Peningkatan kelenturan selaput dinding sel karena lepasnya nutrisi dan air ke
dalam ruang antar sel dan peningkatan kerentanan dinding sel tanaman terhadap
serangan enzim pengurai pathogen.
DAFTAR PUSTAKA
Agrios, G.N. 1997. Plant Pathology 4th ed. New York: Academic Press.
Amiarsi,D., E. Sitorus, dan Sjaifullah. 1996. Pengaruh Teknik Penyimpanan terhadap Mutu Buah Salak Lumut. Jurnal Hortikultura Vol. 6 (4): 392-401.

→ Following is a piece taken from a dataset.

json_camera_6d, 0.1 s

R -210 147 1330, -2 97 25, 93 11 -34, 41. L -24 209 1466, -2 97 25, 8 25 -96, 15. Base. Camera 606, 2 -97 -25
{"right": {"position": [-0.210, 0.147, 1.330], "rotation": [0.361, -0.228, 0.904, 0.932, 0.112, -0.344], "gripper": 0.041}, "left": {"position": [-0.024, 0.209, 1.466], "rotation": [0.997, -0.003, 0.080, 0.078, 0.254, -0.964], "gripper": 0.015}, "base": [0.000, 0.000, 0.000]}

Hendri, Bustaman. 2006. Seleksi Mikroba Rizosfer Antagonis Terhadap Bakteri Ralstolnia solanacearum Penyebab Penyakit Layu Pada Bakteri Pada Tanaman Jahe Di Lahan Tertindas. Jurnal Ilmu-Ilmu Pertanian Indonesia vol.8 (1).
Murtiningsih. 1994. Inventarisasi Penyakit Pascapanen Buah Salak dan Cara Pengendaliannya. Jurnal Hortikultura Vol. 6 (1): 95-99.
Suryanti, Dwi. 2003. Penyakit Pasca Panen. Yogyakarta: Kanisius .
Sudjono. 2000. Mikroorganisme Pengganggu Pascapanen.Jakarta: Gramedia.